Но Кулешов не выносил панибратства, и неприязнь к Павловичу пересилила любопытство. Он не заметил Павловича.
— Я попрошу об одной вещи, — сказал Кулешов Дятлову. — Не надо писать, что это уникальный случай, что «преодолевая трудности» и прочее в таком роде. Будет пошло.
— Вот как? — Дятлова это задело. — А как же по-вашему писать?
— Не знаю, только человек выдержит все. И опасности, и трудности, — Кулешов вздохнул. — И все остальное.
— А что это, «все остальное»? — пожал плечами Дятлов.
— Ладно, — сказал Кулешов. — Пишите что хотите… Извините, я вынужден срочно уехать. На обеде меня не будет. Давайте попрощаемся… Ваш «Запорожец» починили…
Наконец-то Павлович, Морозов, Бут и Ипполитов остались без посторонних. Было два часа дня. Побеленные окна технической бани смотрели в сторону обшитого шифером копра, откуда доносился шум выливающейся из бадьи воды.
Подводники переоделись и теперь курили. Здесь никто не мешал им поговорить. Дятлова отправили по кабинетам расспрашивать инженеров о производстве. Пусть газетчик был близким клубу человеком, но он никогда не был до конца своим, да и не понимал всего, что происходило у него на глазах.
В первые минуты, когда они остались одни, пожалуй, у троих из них, кроме Павловича, держался смутный осадок от разговора с Кулешовым.
Бут вспомнил одно серьезное собрание, где после теоретических выступлений и ссылок на зарубежный опыт, когда тупая скука охватила участников, вдруг Ипполитов сделал неожиданный доклад о работах «Ихтиандра», и вопрос о превращении клуба в научную лабораторию оказался предрешенным. Однако рохля Ипполитов и загубил дело. Он не устоял перед Павловичем, уступил ему право заключительного выступления, и тот рубанул сплеча, без интеллигентских эвфемизмов, что у него не укладывается в голове, как могут уважаемые коллеги докладывать о результатах иностранных исследователей, а где же ваши собственные работы? Самое страшное, что «Ихтиандру» не простилось, — Павлович был прав.
— Ну что, ребята? — спросил Морозов. — Мы сделали прекрасное дело, помогли людям. Не такие мы индивидуалисты, как нам кажется. «Ихтиандра» больше нет, а мы собрались для филантропии. — Он улыбнулся Павловичу, словно забыв о пропагандистской спекуляции или вовсе не знал о ней. Но он, конечно, не мог забыть, и только перед собой он был чист. Он шел в затопленный ствол по своей воле. Он подумал, что сломавшаяся полуось остановила его там, где и нужно было ему остановиться. — «Ихтиандра» больше нет, — сказал Морозов. — Но мы-то остаемся!
Он надеялся, что они его поймут и каждый про себя откажется от задуманного самоунижения. Раньше им принадлежало целое море с рассветами и ночными огнями, с затопленными кладами, с греческими униремами, римскими галерами, парусниками пароходами. Это невозможно было ни на что обменять. Это надо было оставить неприкосновенным.

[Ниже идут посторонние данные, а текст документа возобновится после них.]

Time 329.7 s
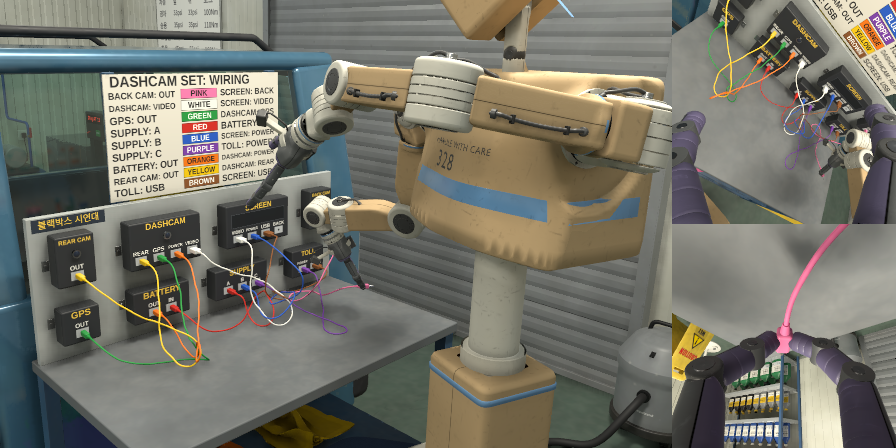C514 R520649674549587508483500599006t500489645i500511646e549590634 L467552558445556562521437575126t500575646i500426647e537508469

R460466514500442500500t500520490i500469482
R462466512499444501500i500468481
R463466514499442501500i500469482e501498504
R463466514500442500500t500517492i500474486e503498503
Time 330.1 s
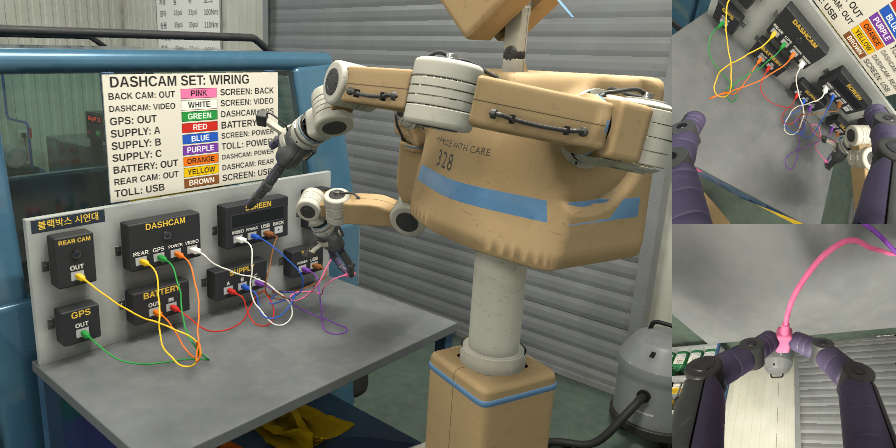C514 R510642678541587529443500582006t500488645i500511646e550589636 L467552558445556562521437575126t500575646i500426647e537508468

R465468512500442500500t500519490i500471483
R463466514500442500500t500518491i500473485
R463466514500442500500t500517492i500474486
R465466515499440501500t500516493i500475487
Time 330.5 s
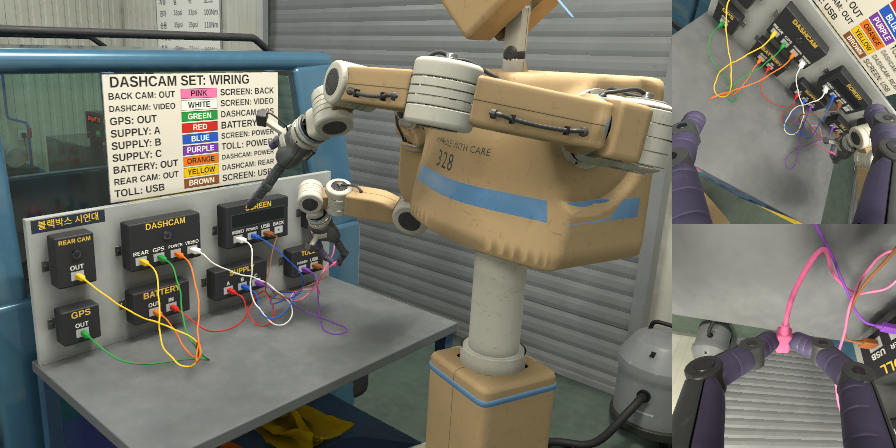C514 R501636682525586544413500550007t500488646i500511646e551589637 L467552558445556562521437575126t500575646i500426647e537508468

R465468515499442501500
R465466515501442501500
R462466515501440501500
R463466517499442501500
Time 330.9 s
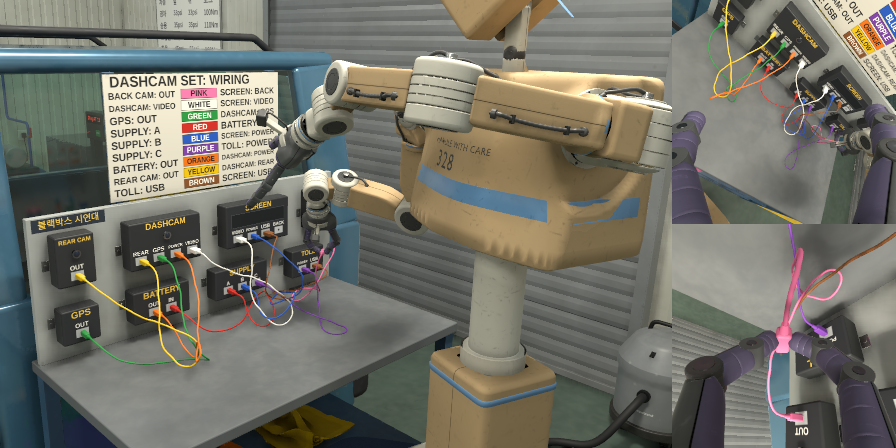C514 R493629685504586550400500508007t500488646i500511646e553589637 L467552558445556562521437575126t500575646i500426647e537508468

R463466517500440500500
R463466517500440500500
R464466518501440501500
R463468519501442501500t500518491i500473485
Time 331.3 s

— Я тебя не понимаю! — возразил Павлович. Он взял Морозова за руку и внимательно поглядел ему в глаза своими маленькими неподвижными глазами. — Ты призываешь бросить наш «Ихтиандр»? А что мы без него? Мы сразу превращаемся в ненормальных. О нас каждый подумает как о придурках: столько лет занимались и ничего не добились? Нет, Костя, поздно сдаваться. Нужно драться до конца. А если тебе надоело, мы тебя вышвырнем вон.

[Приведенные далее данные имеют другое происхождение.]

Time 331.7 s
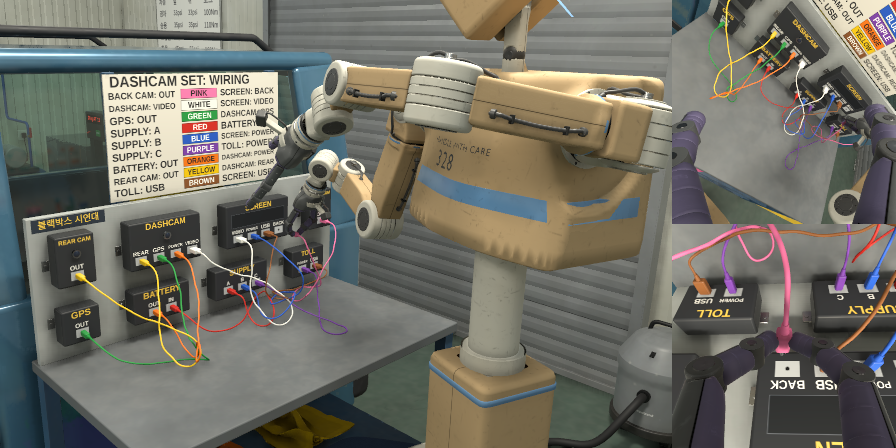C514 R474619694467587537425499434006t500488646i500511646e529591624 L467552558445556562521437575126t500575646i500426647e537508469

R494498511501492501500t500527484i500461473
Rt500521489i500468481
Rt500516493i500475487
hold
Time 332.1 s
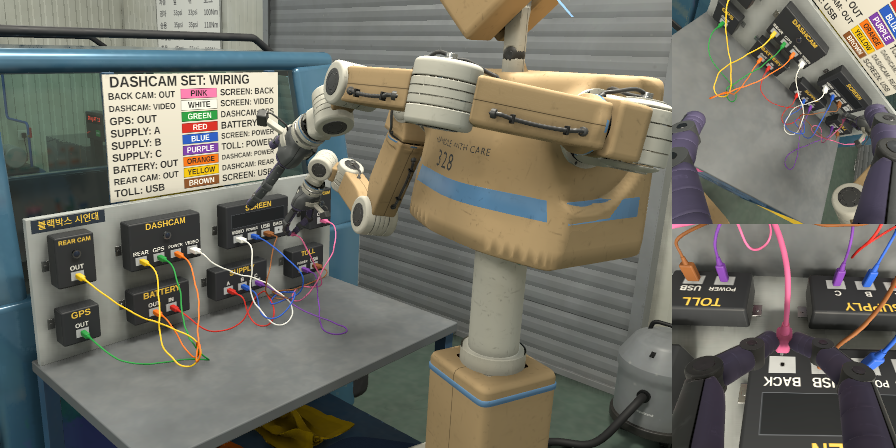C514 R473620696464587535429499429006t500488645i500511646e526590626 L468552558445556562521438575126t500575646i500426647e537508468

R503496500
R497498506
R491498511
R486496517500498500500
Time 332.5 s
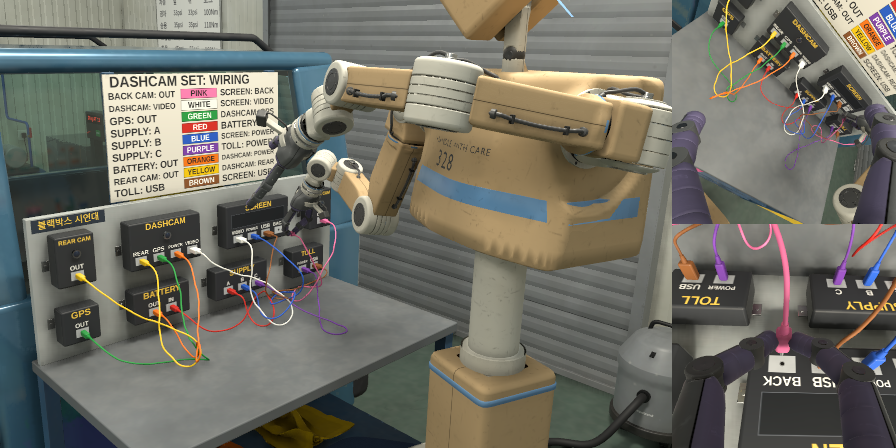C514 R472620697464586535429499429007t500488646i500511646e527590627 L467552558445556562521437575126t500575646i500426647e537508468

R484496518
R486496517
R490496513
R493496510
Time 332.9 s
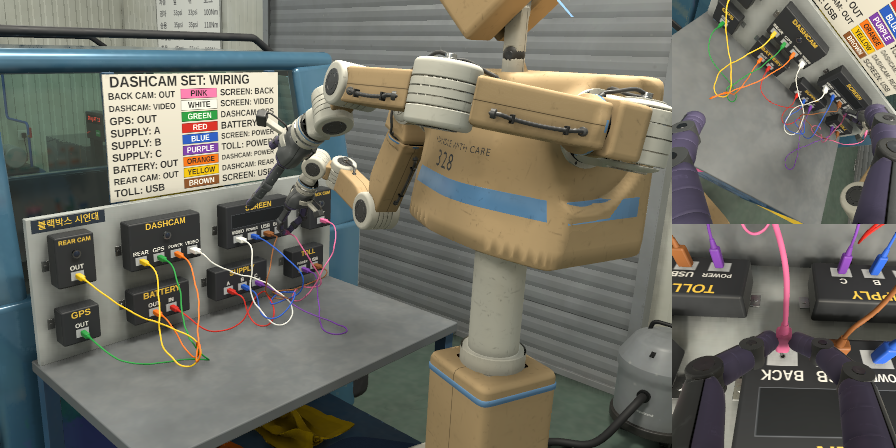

Он отпустил руку Морозова, встал со скамейки и подошел к окну под прорезь солнечного света, пересекающую голубую полосу табачного дыма. Павлович бросил окурок в форточку.
— Погодите меня вышвыривать, — сказал Морозов. — Раньше мы жили для радости, а теперь стараемся получить работу в НИИ? И всех-то делов?
— Интересную работу, — сухо заметил Бут. — Весь смысл в этом. — Он тоже встал. Его продолговатое строгое лицо было, как всегда, каменным.